Most people don't get that you can't choose two things at once. You cannot, on an individual adult level, choose your narcissism or your fear of failure or your doubt or whatever is holding you back in life, and then also choose what's best for young children. Some people pick their demons, the ones they sleep with at night, over their own kids. Even to the point of risking those kids out on the streets and untethered over it. Again, why are some people parents?
Does that offend people? Because I don't care if it offends people. My parents were horrible people. I certainly would have been better off not being born at all. I did not make it to the other side. I only have the social/cultural/material trappings of "success" where society will say I made it to the other side. But I still carry all of that legacy with me. The evil in them, the evil that decided to choose to have a child and then abandon their child, some of that poison is deep down within me. That was my greatest fear for my godson, that I'd only revert to being the father who outright refused to raise me. I love my godson more than my own life. But I didn't enjoy raising him. Not a single bit of it. I don't begrudge him anything, he was an innocent, but I understand I am not naturally suited to be a parent. The only litmus test I had left was to understand that I had to change the worst parts of myself, so I could try each day to become the kind of man that I wanted him to grow to be, so he'd have a chance in this life.

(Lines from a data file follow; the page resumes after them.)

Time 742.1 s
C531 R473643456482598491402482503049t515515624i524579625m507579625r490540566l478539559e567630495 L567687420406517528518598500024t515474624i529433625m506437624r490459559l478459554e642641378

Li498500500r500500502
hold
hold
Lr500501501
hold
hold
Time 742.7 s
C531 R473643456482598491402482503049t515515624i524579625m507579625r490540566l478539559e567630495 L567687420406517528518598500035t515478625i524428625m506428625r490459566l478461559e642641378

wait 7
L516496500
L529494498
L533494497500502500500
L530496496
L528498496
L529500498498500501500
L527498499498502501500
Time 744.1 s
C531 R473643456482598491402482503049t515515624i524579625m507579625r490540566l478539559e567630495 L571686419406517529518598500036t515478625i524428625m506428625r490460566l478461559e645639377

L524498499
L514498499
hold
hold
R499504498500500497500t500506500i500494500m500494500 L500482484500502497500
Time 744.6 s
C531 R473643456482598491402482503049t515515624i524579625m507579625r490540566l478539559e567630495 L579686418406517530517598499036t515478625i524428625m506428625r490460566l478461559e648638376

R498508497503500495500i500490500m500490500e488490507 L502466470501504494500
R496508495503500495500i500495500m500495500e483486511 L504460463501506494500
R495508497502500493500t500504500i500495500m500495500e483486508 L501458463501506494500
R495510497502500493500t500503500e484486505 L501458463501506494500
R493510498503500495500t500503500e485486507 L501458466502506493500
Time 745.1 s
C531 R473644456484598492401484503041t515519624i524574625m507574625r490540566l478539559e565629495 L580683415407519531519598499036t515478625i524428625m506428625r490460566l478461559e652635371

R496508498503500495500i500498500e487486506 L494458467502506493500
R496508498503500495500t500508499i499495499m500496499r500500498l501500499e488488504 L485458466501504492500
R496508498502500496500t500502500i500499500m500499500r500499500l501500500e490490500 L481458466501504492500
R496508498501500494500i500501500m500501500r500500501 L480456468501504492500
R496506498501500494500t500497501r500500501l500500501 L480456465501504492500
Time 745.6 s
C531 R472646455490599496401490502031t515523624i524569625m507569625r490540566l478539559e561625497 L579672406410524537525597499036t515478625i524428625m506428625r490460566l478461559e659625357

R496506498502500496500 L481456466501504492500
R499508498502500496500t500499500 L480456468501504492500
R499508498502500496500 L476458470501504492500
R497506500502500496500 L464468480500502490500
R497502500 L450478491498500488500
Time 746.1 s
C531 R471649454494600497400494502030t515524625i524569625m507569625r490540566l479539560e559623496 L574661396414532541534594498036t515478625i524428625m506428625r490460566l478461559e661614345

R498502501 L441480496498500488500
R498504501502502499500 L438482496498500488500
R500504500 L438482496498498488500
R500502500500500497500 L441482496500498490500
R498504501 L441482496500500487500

What did Herb Brooks say to Mike Eruzione? He said -
Worry about your own game, trust me, there's plenty there to keep you busy.
I see far too many parents who have not gotten past the worst parts of themselves as individuals. Why try to have a child on top of that? Or multiple children? So they can grow up and be tossed out on the street because you won't work at a Jamba Juice and have to bus a table that might be full of your other local "helicopter over privileged school mom fake friends"?
A highly rated expensive private school does not wash away these other issues above. It doesn't make up for the toxic pathology of what many parents do as discussed above.
@Otis complains endlessly in public about becoming a borderline alcoholic, yelling at his family, being unhealthy physically to the point of risk, acknowledging he's evolved into a fully formed hateful resentful person, for a life he chose no less, and the only person who challenges him on the toxicity of that as a zero example to his actual children is the retired geriatric who is the truly the most "not a good person, not even close" individual here?
The kind of schools out there is a problem. I won't disagree. But the real war for your kid's futures is fought in your homes first. It's fought at an individual level through you and being accountable to reaching your full potential as an authentic person.